Personal details
- Born: May 13, 1761 Caroline County, Colony of Virginia, British America
- Died: June 8, 1816 (aged 55) Richmond, Virginia, U.S.
- Resting place: Masonic Cemetery Fredericksburg, Virginia, U.S.
- Spouse(s): Mary Berkeley ​ ​(m. 1786; died 1787)​ Lucy Landon Carter ​(m. 1793)​
- Relations: Matthew Fontaine Maury (grandson) Charles Minor Blackford (grandson)
- Children: 7, including Mary
- Occupation: Politician; lawyer;

= John Minor (politician) =

American lawyer and politician from Virginia (1761–1816)

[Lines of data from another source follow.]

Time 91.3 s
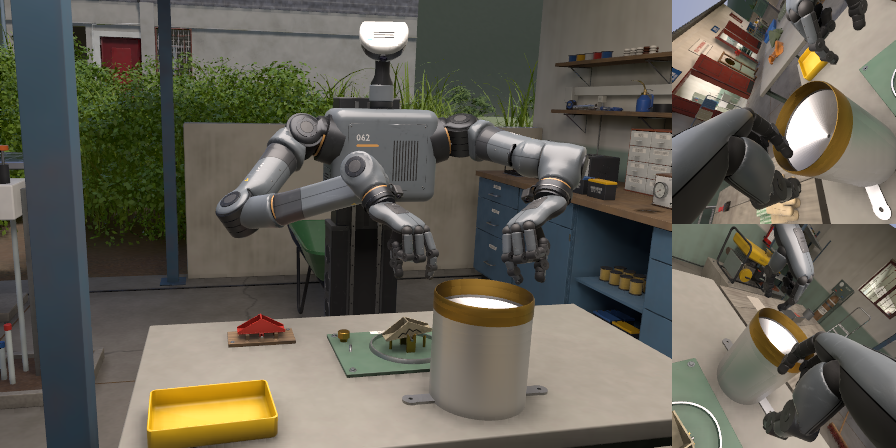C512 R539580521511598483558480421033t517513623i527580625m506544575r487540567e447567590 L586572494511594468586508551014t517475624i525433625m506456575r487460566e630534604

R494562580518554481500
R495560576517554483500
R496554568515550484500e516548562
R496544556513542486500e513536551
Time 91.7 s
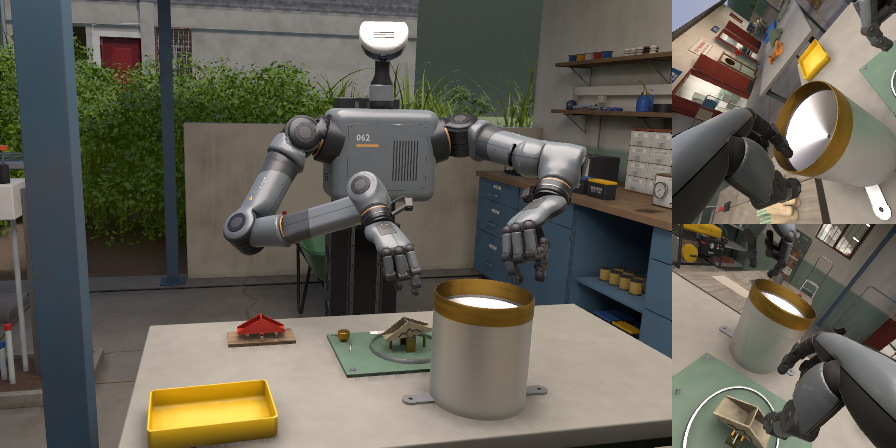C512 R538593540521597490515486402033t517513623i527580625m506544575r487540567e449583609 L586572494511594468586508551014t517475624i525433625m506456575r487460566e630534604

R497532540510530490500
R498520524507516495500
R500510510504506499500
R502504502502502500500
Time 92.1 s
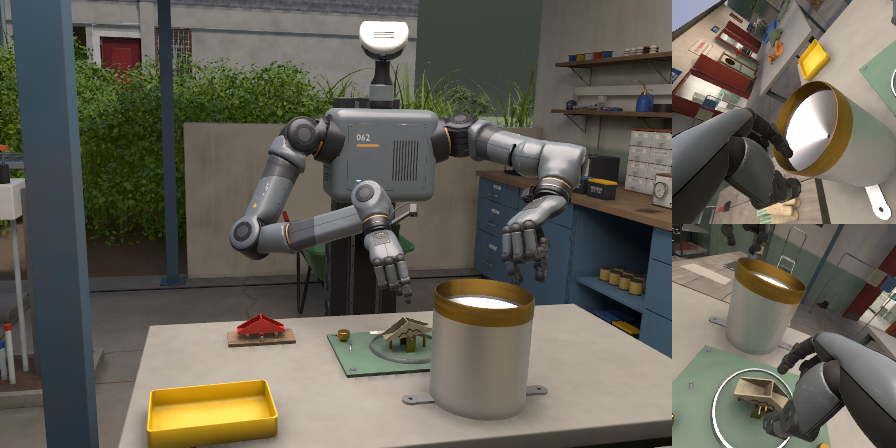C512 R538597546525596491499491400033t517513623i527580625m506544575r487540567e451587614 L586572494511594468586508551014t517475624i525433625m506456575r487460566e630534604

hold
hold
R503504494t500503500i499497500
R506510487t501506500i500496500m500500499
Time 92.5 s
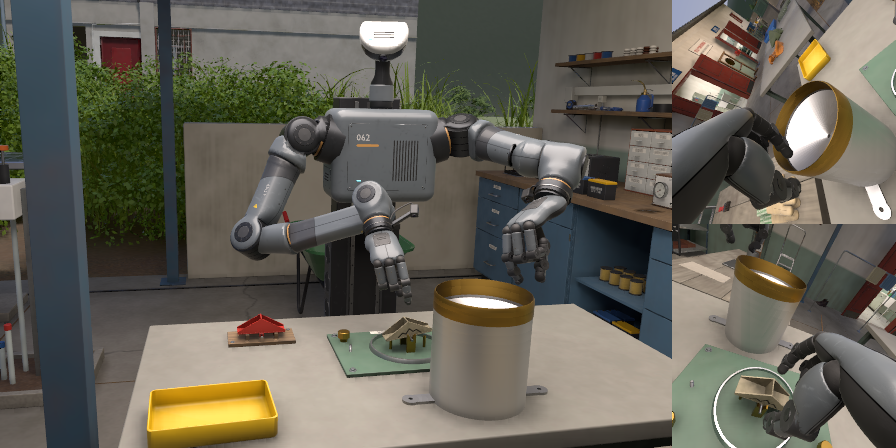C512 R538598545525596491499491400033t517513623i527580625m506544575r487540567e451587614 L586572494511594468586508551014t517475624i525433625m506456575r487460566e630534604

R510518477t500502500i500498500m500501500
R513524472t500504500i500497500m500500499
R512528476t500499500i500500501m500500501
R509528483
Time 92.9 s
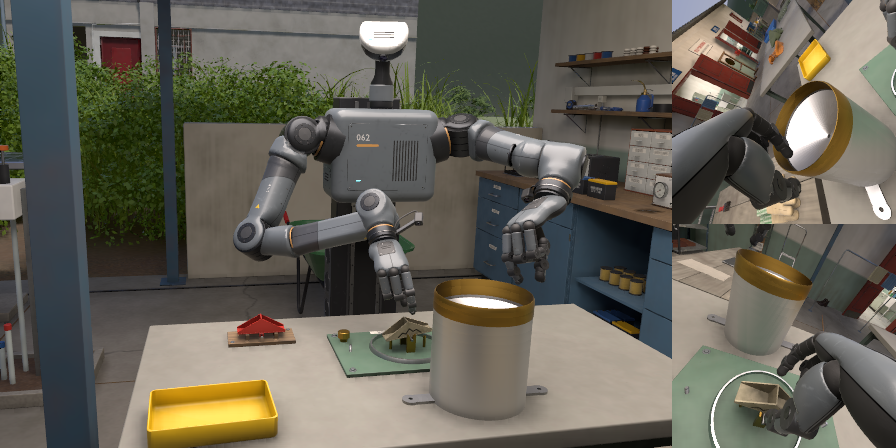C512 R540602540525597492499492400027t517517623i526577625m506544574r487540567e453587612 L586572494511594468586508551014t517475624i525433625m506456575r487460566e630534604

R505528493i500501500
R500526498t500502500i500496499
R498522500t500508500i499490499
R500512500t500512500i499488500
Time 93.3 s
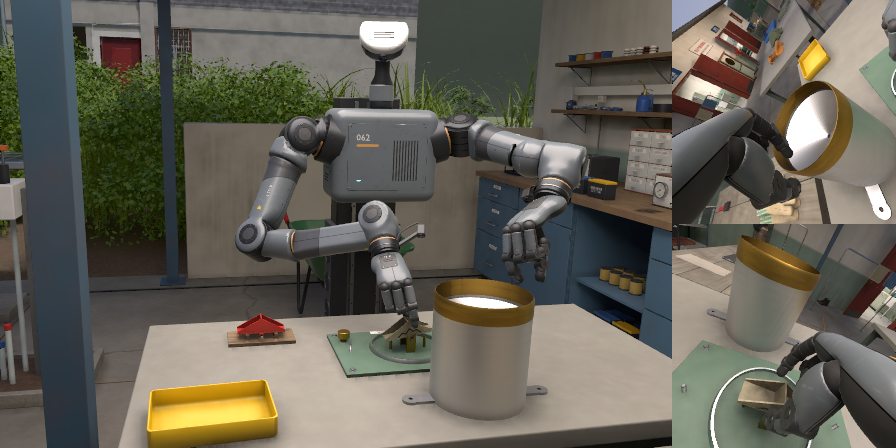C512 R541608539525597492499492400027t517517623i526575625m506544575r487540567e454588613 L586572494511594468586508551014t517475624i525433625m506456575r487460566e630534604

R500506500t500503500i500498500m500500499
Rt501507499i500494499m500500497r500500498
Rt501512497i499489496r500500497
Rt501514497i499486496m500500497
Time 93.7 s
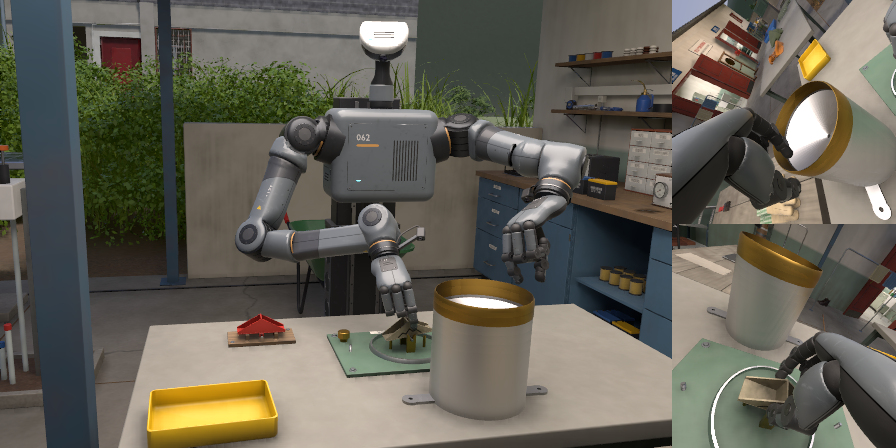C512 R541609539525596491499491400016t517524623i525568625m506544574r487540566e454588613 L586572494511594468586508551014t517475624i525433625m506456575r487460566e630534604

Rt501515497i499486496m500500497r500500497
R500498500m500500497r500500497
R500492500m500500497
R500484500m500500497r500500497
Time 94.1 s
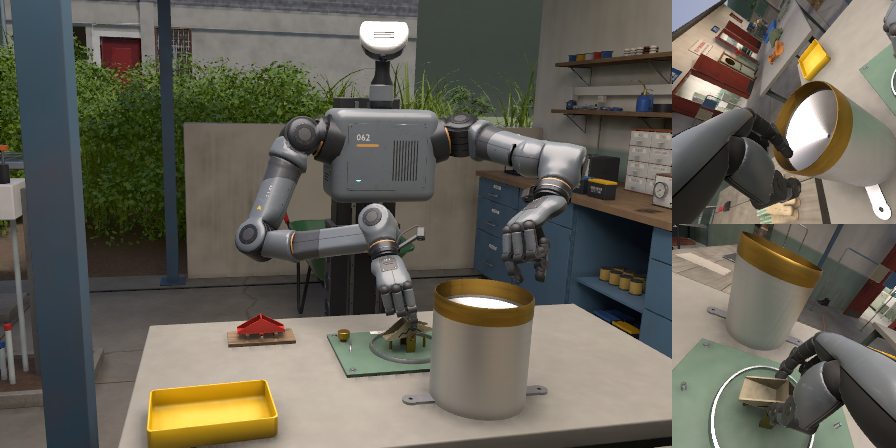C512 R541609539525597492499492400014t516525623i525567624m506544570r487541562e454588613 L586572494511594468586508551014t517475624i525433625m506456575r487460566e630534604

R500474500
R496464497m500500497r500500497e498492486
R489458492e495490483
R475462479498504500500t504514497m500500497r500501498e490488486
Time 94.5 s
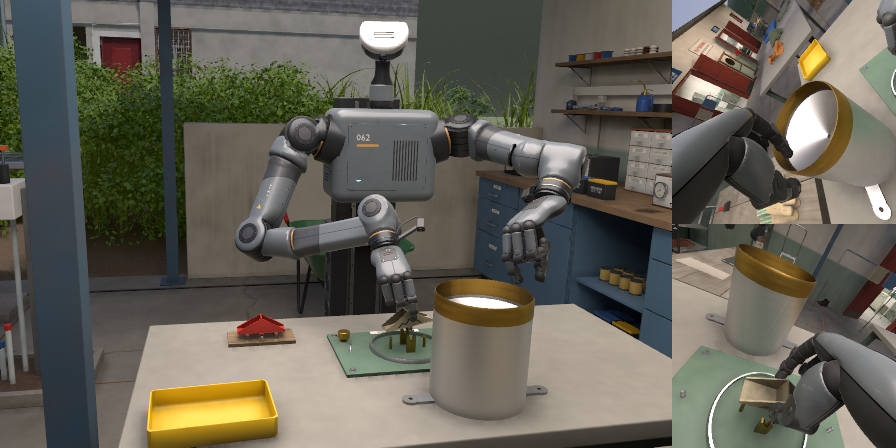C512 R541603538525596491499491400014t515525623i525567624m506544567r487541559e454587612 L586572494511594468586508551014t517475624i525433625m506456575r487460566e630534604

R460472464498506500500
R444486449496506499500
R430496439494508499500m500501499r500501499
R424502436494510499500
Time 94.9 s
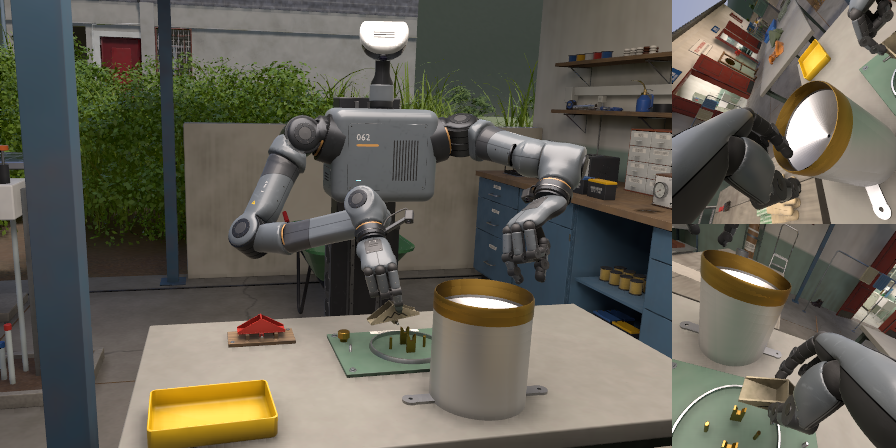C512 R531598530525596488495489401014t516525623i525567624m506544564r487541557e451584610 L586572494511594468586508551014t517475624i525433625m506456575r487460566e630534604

John Minor Jr. (May 13, 1761 – June 8, 1816) was an American politician and lawyer from Virginia. He served in the Virginia House of Delegates.

==Early life==
John Minor Jr. was born on May 13, 1761, at Topping Castle in Caroline County, Virginia, to John Minor. His grandfather John Minor was justice of the peace in Spotsylvania County.

==Career==
Minor was the first commonwealth's attorney for Fredericksburg. He served in the Virginia House of Delegates. In the 1770s or 1780s, he proposed a bill in the Virginia General Assembly for the emancipation of slaves. He was a presidential elector during James Monroe's election.

Minor served as a soldier in the Continental Army during the American Revolutionary War. He attained the rank of general while serving in the War of 1812. He was a slave owner.

==Personal life==
Minor married Mary Berkeley, daughter of Nelson Berkeley, of Airwell, Hanover County, Virginia, in February 1786. His wife died in 1787. He married Lucy Landon Carter, daughter of Landon Carter, of Cleve, King George County, Virginia, on December 12, 1793. They had seven children, including Lucian, Mary Berkeley, Lancelot Byrd and John. His grandsons were Matthew Fontaine Maury and Charles Minor Blackford. He lived at Hazel Hill on Princess Anne Street in Fredericksburg. He was friends with James Monroe.

Minor died on June 8, 1816, in Richmond. He was interred at the family burial ground at Hazel Hill (Sligo). He was reinterred at the Masonic Cemetery in Fredericksburg on December 29, 1855.